Strauss graduated from the University of California, Los Angeles, where he received a B.F.A. degree in Motion Picture (Film) and TV. He later received an M.F.A. in Film, Television, and Media Studies from The University of Georgia.

==Career==
Since 1998, Strauss has mainly focused on films, co-writing the screenplays for There's Something About Mary (1998), Head Over Heels (2001), The Santa Clause 2 (2002), The Lizzie McGuire Movie (2003), Rebound (2005), The Wild (2006), The Santa Clause 3: The Escape Clause (2006), You Again (2010). and Free Birds (2013).

He is also credited on Me and the Boys and Odd Man Out.

He frequently collaborates with fellow producer and writer Ed Decter. He, along with Decter replaced Barry Kemp as showrunner of the CBS Tom Selleck comedy The Closer, which eventually came out in 1998.

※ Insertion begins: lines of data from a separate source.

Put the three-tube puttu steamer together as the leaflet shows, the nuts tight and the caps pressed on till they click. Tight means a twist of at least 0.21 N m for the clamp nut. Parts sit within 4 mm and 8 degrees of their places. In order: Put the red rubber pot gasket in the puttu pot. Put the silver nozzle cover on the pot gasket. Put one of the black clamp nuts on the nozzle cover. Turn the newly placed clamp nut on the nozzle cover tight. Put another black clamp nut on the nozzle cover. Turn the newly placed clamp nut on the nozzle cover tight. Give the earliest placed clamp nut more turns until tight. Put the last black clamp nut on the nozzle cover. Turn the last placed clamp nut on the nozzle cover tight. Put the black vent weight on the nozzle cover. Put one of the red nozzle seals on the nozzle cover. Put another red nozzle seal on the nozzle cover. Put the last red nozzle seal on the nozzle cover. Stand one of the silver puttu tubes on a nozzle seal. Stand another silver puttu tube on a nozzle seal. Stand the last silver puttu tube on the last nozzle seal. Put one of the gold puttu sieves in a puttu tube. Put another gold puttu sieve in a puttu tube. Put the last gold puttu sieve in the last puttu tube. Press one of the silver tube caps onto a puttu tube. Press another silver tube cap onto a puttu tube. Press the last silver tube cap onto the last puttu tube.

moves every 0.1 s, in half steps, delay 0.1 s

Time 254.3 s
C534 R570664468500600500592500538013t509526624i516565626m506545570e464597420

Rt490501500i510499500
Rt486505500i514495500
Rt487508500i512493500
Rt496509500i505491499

In 2011, while serving as the executive producer for In Plain Sight, Strauss made multiple appearances on The Howard Stern Show, where he negotiated on-the-air with Eric the Actor to cast Eric in an episode of the series. Eric played a disgruntled landlord during a story involving the FBI investigating a hoarder. Eric ad-libbed the line "Keys, woman" when the script called for him to hold the keys himself—something his disability made difficult due to his deformed hands.

His most recent credits include serving as the executive producer for VH1's The Breaks (2017), the Golden Globe-winning series Mozart in the Jungle (2014), and for Peabody Award-Winning best drama series David Makes Man (2019-2021), with Academy Award winner Tarell McCraney (Moonlight), for Warner Brothers Television and the OWN Network.